Seu filho Tu nasceu em 2008 e eles logo descobriram que ele tem a mesma doença no sangue. Com transfusões frequentes, o pequeno Tu contrariou as previsões do médico de que ele não passaria dos três anos de idade, mas o menino é praticamente cego, com olhos esbugalhados que se movem sem parar, e fala em um tom agudo que apenas seus pais são capazes de compreender. Sua caixa torácica é tão frágil que ele não consegue respirar se estiver de barriga pra baixo.
O que causou os defeitos congênitos e de quem é a culpa?
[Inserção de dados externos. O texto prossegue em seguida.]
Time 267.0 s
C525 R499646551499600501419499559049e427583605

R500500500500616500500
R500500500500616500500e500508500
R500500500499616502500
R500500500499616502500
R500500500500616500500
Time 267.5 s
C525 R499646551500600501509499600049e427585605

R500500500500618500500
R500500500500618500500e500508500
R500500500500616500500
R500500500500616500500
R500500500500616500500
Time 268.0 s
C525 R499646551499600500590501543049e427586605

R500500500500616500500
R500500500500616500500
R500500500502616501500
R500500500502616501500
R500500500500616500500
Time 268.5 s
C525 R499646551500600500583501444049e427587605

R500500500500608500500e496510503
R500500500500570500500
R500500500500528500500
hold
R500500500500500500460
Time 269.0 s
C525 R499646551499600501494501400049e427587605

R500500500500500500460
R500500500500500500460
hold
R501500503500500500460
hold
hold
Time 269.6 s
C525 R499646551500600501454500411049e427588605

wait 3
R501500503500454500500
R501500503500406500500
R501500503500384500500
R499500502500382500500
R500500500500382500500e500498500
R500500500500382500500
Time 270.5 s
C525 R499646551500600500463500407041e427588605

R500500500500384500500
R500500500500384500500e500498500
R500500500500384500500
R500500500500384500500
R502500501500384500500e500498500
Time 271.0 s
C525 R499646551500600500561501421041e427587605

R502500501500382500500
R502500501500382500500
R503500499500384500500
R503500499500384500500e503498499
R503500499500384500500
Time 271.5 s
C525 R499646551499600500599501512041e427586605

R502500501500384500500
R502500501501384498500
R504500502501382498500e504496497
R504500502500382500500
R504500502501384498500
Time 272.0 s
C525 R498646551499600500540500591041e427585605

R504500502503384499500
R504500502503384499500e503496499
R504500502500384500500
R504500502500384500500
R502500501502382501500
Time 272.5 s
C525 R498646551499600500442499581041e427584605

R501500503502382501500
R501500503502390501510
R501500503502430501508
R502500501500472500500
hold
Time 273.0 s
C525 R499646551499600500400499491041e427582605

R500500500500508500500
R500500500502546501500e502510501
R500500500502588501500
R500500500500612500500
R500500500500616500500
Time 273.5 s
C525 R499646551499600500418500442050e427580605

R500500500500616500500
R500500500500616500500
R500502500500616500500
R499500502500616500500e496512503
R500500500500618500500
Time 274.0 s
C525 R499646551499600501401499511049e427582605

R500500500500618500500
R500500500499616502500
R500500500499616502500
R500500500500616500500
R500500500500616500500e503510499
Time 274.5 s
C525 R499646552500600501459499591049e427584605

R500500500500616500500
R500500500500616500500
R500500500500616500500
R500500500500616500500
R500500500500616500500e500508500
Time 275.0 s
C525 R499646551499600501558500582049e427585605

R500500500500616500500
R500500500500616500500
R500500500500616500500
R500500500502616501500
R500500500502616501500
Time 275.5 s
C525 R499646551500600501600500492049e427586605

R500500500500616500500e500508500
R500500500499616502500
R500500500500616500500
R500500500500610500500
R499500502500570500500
Os pais de Tu não podem pagar por testes médicos detalhados, já que sua renda conjunta é de cerca de 350 dólares mensais, dos quais boa parte é gasta com cuidados médicos.
Mas Luu Thi Thu, a mãe do garoto, não tem dúvidas sobre quem é o culpado.
"Se a guerra não tivesse acontecido e os americanos não tivessem borrifado dioxina e outros produtos químicos nesta área, nós não estaríamos sofrendo essas consequências", afirmou.
"O que aconteceu com meu filho já está feito, e nada pode mudar isso", afirmou. "Os governos americano e vietnamita precisam limpar o aeroporto de Da Nang para que a próxima geração não seja afetada."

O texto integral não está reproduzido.